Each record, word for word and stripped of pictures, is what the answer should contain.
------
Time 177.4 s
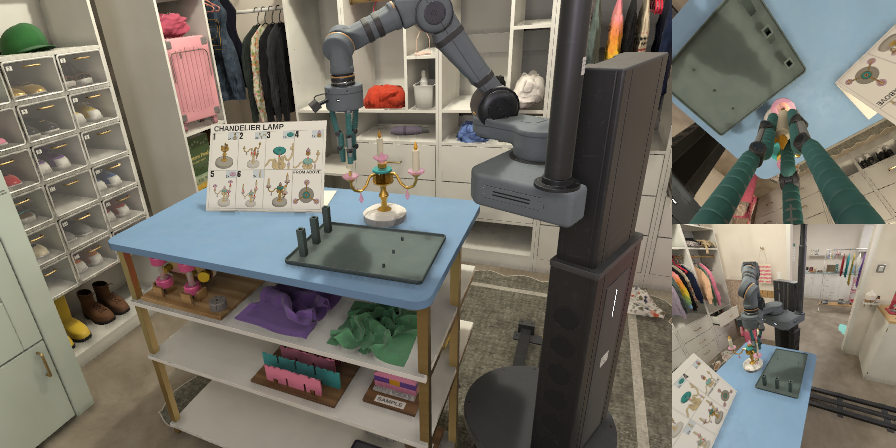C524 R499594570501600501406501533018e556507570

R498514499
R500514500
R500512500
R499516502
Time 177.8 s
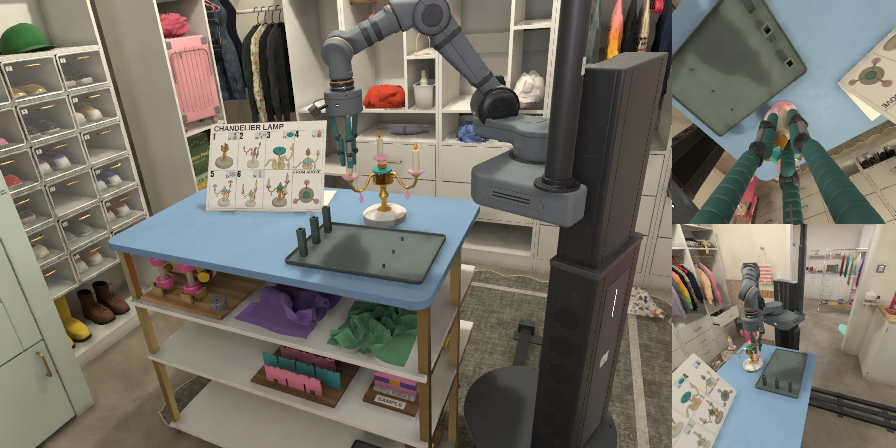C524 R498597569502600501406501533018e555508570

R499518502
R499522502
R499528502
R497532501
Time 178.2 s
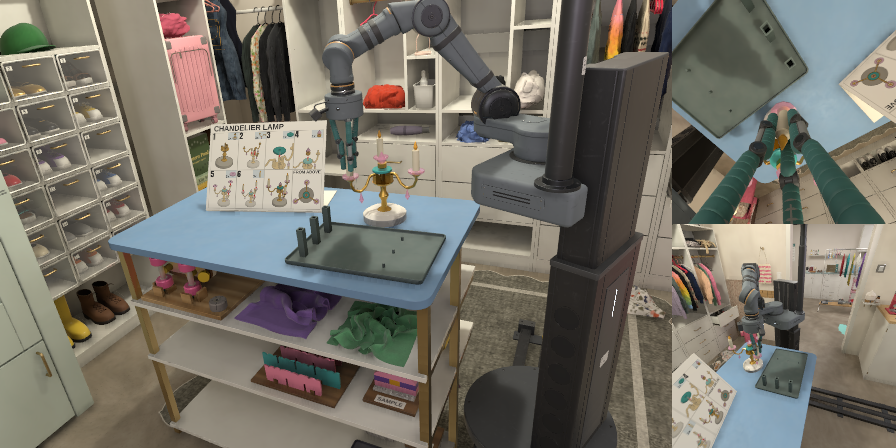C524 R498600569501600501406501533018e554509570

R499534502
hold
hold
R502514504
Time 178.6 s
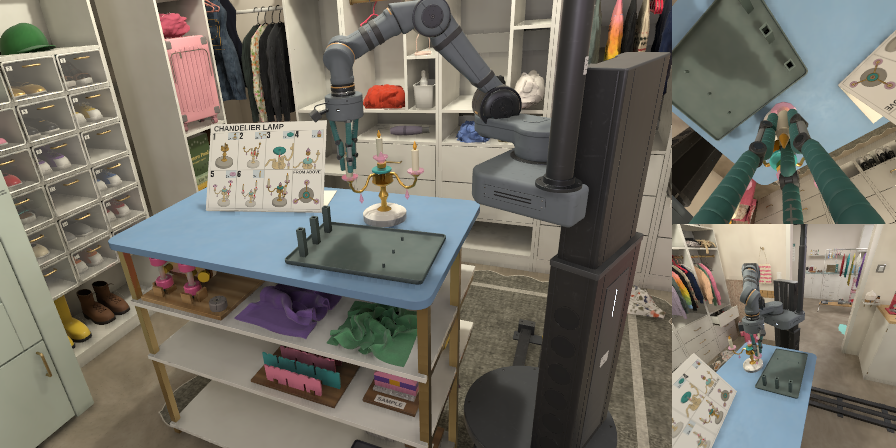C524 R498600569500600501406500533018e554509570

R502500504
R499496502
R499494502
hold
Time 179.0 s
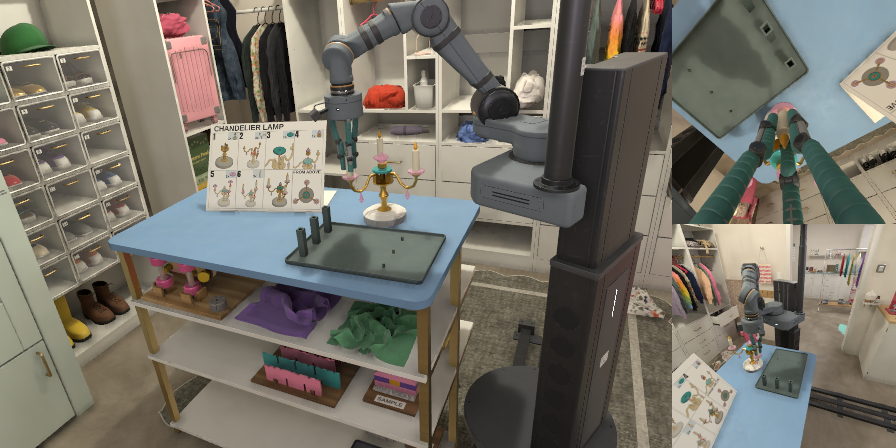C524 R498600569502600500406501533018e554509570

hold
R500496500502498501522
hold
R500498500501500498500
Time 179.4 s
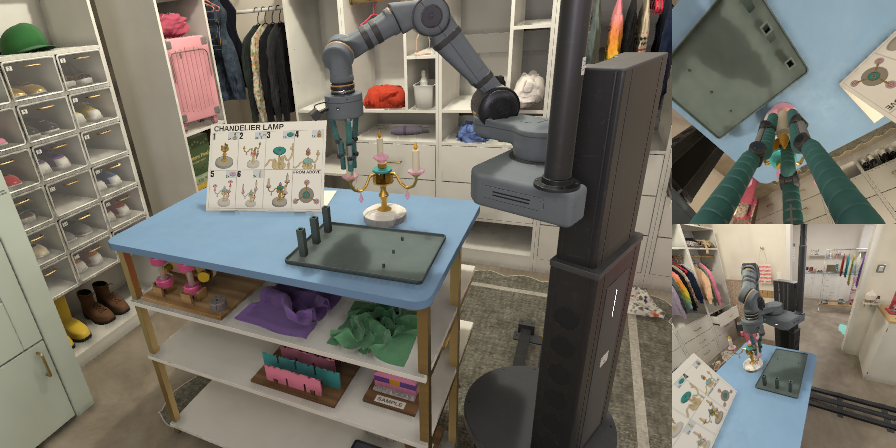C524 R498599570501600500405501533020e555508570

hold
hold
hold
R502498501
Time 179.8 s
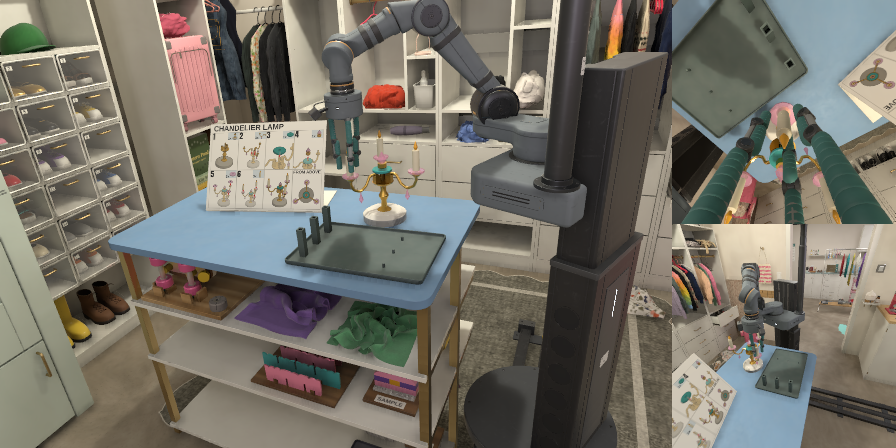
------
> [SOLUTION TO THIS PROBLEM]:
Time 177.4 s
C524 R499594570501600501406501533018e556507570

R498514499
R500514500
R500512500
R499516502
Time 177.8 s
C524 R498597569502600501406501533018e555508570

R499518502
R499522502
R499528502
R497532501
Time 178.2 s
C524 R498600569501600501406501533018e554509570

R499534502
hold
hold
R502514504
Time 178.6 s
C524 R498600569500600501406500533018e554509570

R502500504
R499496502
R499494502
hold
Time 179.0 s
C524 R498600569502600500406501533018e554509570

hold
R500496500502498501522
hold
R500498500501500498500
Time 179.4 s
C524 R498599570501600500405501533020e555508570

hold
hold
hold
R502498501
Time 179.8 s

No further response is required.